Carolina al principio se sintió intimidada, enfundada en un leotardo de color negro con franjas azul eléctrico, de manga larga y zapatillas de lona color crudo le parecía incomodo y a la vez algo nuevo e intrigante. Y así empezaron los mejores días de su vida; inicio entrenado 2 horas, 3 veces por semana y lo que comenzó como una actividad para cansarla y mantenerla ocupada comenzó a convertirse en su pasión, conforme pasaba el tiempo sentía la necesidad de estar ahí el mayor tiempo posible, su talento era evidente, tenia hambre de aprender, convertirse en la mejor, destacar y dar el siguiente paso, adentrarse en el mundo de las competencias entre pequeños gimnasios dentro de la ciudad pero con gran prestigio dentro de la Gimnasia.
Transcurrieron varios años en los que Carolina siguió entrenando fuerte ahora ya era una adolescente de 11 años, el deporte que ahora tanto amaba ya había dado sus primeros frutos, algunas medallas de pequeños encuentros que la motivaban a crecer cada vez más.
Sus largas jornadas de entrenamiento la habían obligado a convertirse en una estudiante responsable, pues amenazada estaba por sus padres de que, a la primera mala nota estaría fuera de la gimnasia, llegaba de la escuela hacia tarea, comía, descansaba un poco y corría al gimnasio que se encontraba a una cuadra de su casa y ahí entrenaba 6 horas todos los días, los fines de semana solo entrenaba 2 horas, era algo que ya no podía dejar de hacer.
Ahora con una madurez deportiva significativa, con una mentalidad y un cuerpo fuertes sentía que podría llegar muy lejos y su mirada estaba puesta ahí en las olimpiadas de Barcelona 1992, en las eliminatorias, quería sentir la adrenalina de estar en una justa de nivel profesional.

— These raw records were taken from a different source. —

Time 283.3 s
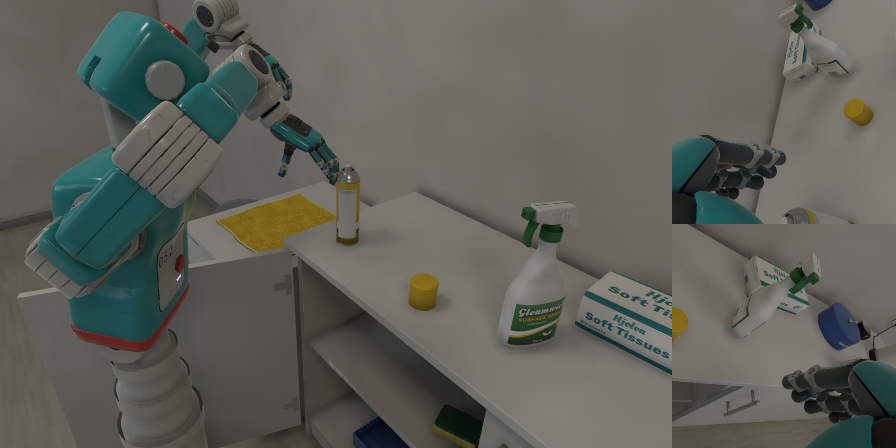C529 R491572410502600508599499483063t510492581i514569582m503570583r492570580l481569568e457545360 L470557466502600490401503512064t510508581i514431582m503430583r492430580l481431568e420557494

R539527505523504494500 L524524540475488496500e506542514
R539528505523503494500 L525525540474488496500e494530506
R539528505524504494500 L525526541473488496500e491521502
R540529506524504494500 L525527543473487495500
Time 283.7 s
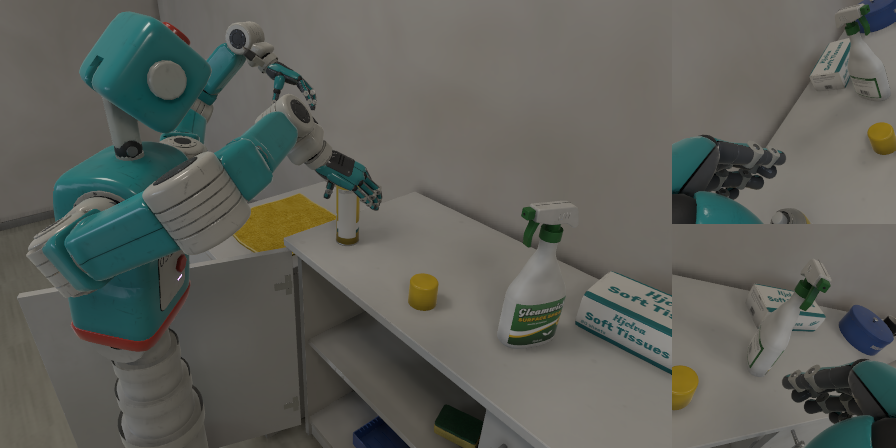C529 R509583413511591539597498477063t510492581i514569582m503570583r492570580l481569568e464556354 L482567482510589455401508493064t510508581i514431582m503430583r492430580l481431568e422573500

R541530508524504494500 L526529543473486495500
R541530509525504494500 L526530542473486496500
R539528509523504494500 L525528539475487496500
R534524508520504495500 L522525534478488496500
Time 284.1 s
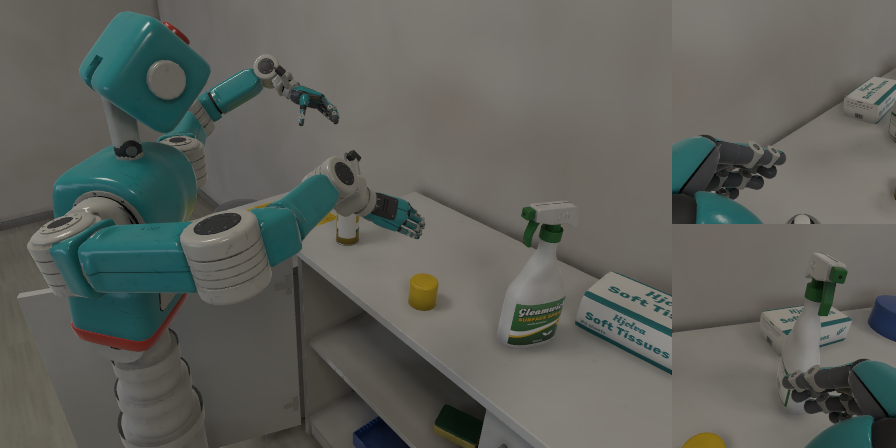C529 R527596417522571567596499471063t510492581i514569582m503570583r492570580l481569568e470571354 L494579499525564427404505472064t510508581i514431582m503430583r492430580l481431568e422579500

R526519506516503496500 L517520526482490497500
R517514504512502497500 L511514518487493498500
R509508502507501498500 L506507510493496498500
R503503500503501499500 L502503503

El coach Edmundo se había encargado de situarla a la altura de las grandes atletas profesionales del país, había tenido oportunidad de codearse con las seleccionadas nacionales, asistir a una gran exhibición de Gimnasia en el Palacio de los Deportes, en el cual pudo conocer a su entonces ídolo Sventlana Bogiskaya, participar en exhibiciones en el IPN, en clubes deportivos de renombre, en sí, su entorno se desarrollaba entre la escuela, entrenamientos y competencias, lo único que necesitaba para ser feliz.

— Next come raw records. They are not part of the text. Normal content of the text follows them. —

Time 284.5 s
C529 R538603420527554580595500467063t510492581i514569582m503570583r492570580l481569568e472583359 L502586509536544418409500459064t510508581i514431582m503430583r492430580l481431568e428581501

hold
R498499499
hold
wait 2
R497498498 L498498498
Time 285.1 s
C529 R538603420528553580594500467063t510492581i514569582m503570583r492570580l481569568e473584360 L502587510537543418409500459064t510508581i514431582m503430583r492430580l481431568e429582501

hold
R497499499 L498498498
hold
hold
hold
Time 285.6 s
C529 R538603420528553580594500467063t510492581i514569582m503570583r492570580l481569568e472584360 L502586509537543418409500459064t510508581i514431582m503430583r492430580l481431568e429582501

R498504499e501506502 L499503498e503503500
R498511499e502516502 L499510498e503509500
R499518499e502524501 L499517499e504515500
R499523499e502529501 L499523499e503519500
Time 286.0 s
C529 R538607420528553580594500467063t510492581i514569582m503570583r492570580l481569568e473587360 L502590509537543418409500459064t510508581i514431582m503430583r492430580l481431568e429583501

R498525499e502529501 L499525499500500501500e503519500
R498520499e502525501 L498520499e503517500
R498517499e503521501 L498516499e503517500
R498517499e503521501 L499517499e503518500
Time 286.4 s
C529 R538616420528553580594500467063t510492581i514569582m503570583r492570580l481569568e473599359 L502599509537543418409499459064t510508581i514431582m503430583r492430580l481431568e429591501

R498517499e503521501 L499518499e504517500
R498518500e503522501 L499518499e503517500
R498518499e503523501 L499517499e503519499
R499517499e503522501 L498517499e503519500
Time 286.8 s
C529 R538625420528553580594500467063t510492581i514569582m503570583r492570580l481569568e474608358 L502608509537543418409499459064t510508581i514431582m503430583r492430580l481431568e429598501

Carolina no pensaba en otra cosa que no era convertirse en una atleta profesional de elite, sabia que con esfuerzo disciplina que ya le habían inculcado y determinación podría lograrlo; quien entonces era su entrenador de cabecera fue convocado para ser el presidente de la Federación Mexicana de Gimnasia y él no podía dejar a su discípula quien con ya casi 15 años de edad era una promesa dentro del mundo de la Gimnasia amateur.
Llego el gran momento para Carolina, previamente en una plática con su entrenador se le planteo la posibilidad de entrar dentro del deporte que tanto le apasionaba a nivel profesional, ella no cabía de alegría y regocijo, era la oportunidad por la que tanto había esperado y luchado, jamás imagino lo que estaría por venir.

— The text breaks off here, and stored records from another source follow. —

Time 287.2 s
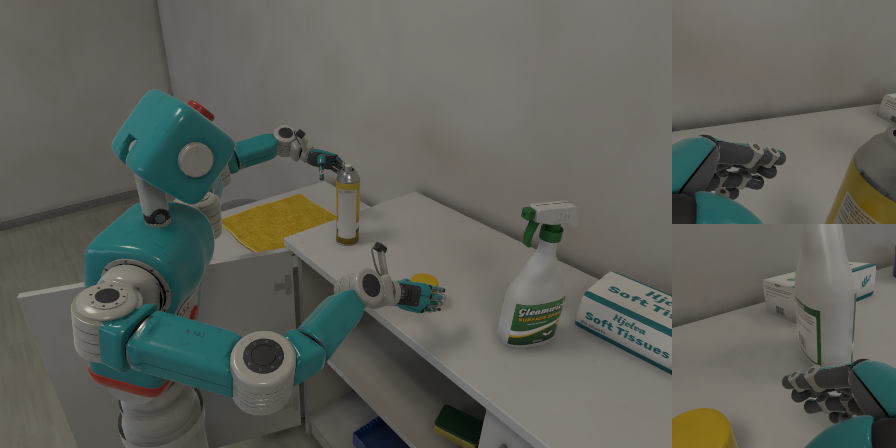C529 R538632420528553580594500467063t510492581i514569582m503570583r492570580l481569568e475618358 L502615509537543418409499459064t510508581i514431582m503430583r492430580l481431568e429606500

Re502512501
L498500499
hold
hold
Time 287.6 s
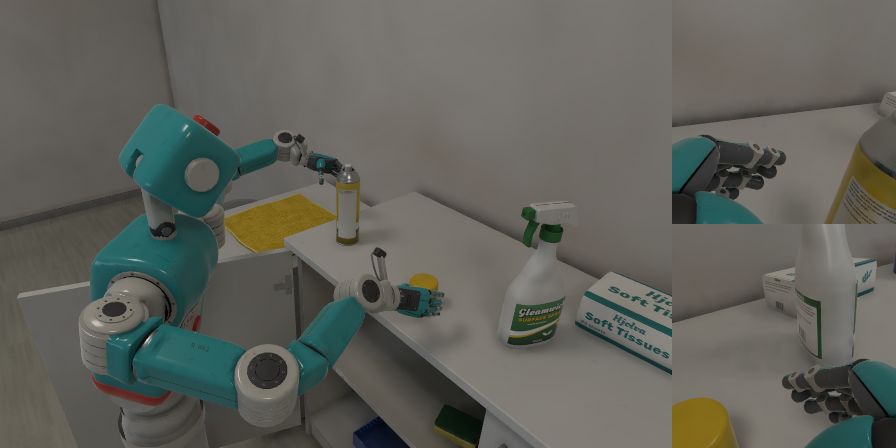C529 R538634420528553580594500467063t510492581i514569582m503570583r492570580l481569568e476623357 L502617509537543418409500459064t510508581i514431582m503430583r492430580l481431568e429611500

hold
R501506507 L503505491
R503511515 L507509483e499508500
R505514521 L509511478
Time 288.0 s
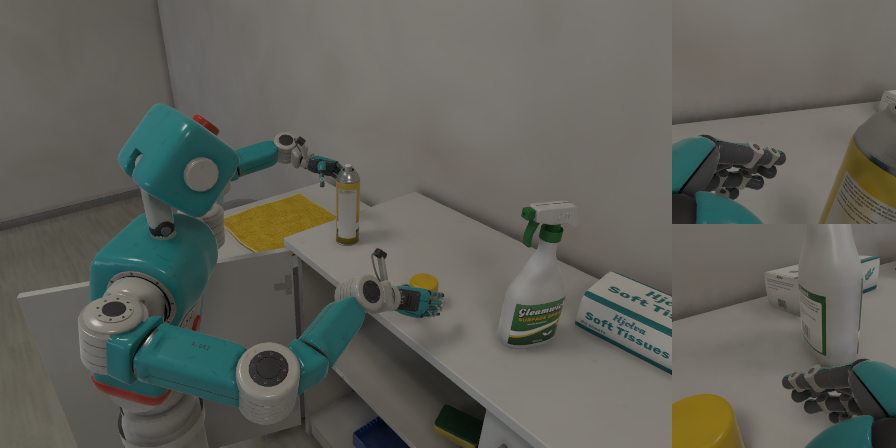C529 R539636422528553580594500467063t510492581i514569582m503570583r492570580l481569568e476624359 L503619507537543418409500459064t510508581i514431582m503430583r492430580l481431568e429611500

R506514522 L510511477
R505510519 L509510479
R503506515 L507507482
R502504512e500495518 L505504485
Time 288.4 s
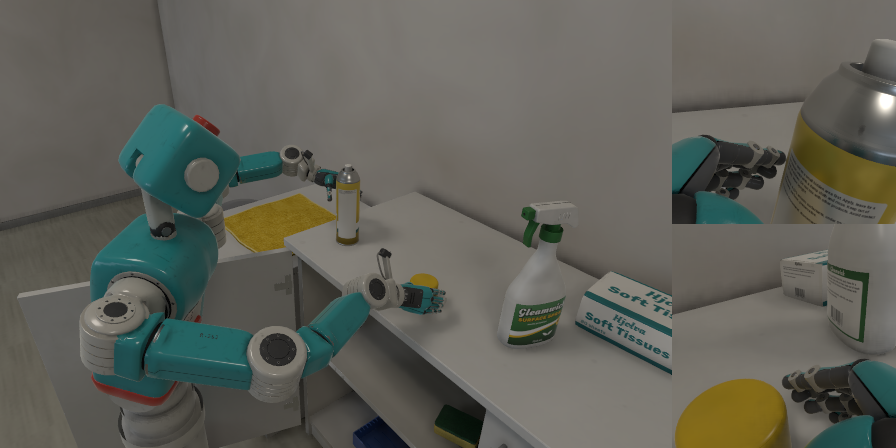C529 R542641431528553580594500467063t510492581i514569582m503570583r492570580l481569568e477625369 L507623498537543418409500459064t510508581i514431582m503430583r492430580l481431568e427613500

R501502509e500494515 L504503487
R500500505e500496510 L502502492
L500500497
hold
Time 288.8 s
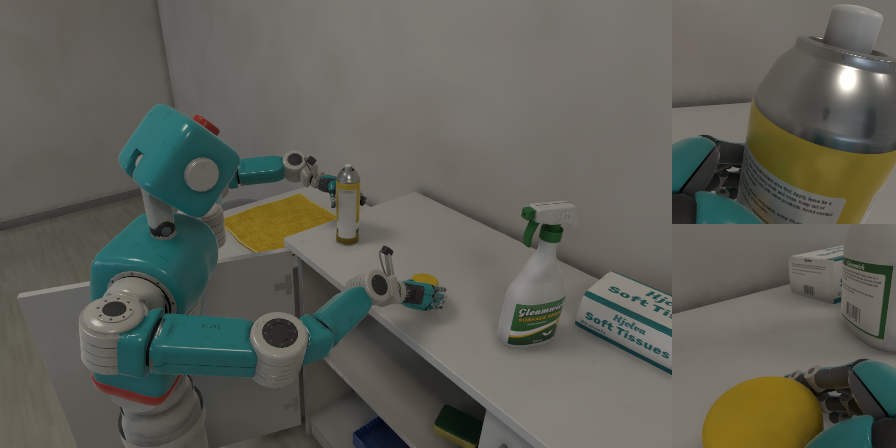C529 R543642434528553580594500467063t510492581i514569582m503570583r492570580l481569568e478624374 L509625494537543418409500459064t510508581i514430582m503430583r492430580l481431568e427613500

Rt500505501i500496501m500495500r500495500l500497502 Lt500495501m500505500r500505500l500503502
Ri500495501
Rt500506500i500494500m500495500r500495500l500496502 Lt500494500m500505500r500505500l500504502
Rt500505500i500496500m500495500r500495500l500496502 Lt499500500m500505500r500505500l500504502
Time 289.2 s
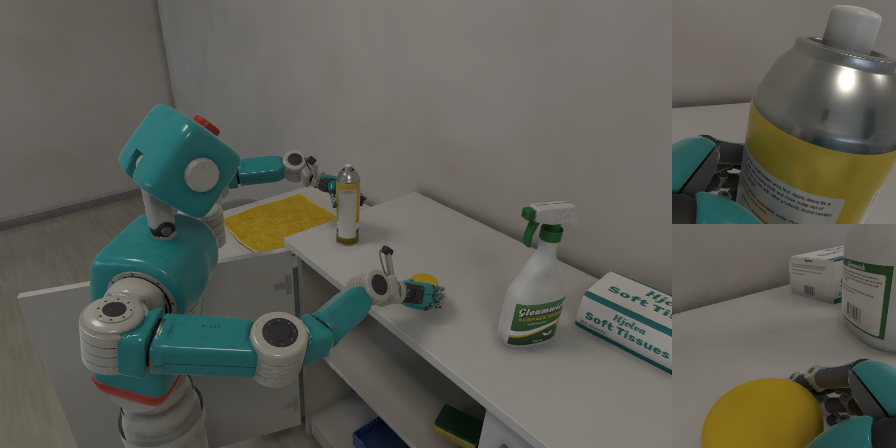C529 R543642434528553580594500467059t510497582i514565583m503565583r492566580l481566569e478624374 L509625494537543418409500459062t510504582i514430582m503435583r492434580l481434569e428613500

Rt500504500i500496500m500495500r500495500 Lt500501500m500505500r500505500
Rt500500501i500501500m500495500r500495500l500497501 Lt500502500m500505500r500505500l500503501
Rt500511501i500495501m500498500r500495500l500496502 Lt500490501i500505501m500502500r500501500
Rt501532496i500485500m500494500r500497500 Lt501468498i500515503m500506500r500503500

Citaron a sus padres ella no había querido ponerlos en contexto, no sabía cómo reaccionarían ante tal ofrecimiento, pero tenía la esperanza de que esto fuera motivo de orgullo y que obtendría el apoyo total de ellos para realizar su sueño. Y el gran momento llego tenían que decidir y no tenían mucho tiempo para pensar, el coach Edmundo les explico la dinámica que conllevaba convertirse en un atleta de alto rendimiento, los sacrificios que había que realizar y los beneficios que de ellos se podía obtener, les dio 3 días para pensarlo, llego el día un viernes por la tarde, el coach Edmundo llego a su casa para obtener la respuesta la cual fue un fuerte y contundente ¡NO!
Carolina lloraba, el coach Edmundo incrédulo ante la respuesta trato de convencerlos, sabia del amor que ella tenía por el deporte y lo mucho que le había costado llegar al nivel que ahora poseía, pero nada pudo hacer, sus padres no cambiaron de opinión. De tajo el mundo de la Gimnasia para Carolina termino, pues con el próximo nombramiento de su coach el Gimnasio que tantas alegrías y satisfacciones le había dado desaparecería, su mundo y sus ilusiones se desmoronaron, sin el apoyo de sus padres nada podía hacer.
Meses hundida en una profunda depresión le costaron a Carolina superar ese duro golpe a su autoestima, a sus ilusiones, a sus anhelos, transcurrió su etapa de educación media superior dentro de la máxima casa de estudios la gloriosa Universidad Nacional Autónoma de México, ahí intento retomar la Gimnasia, pero ya había pasado tiempo, ya no tenía la misma condición física, ni las mismas ganas, no encontraba motivación en nada, sus sueños habían sido truncados y eso para ella fue un acontecimiento que la marco de por vida.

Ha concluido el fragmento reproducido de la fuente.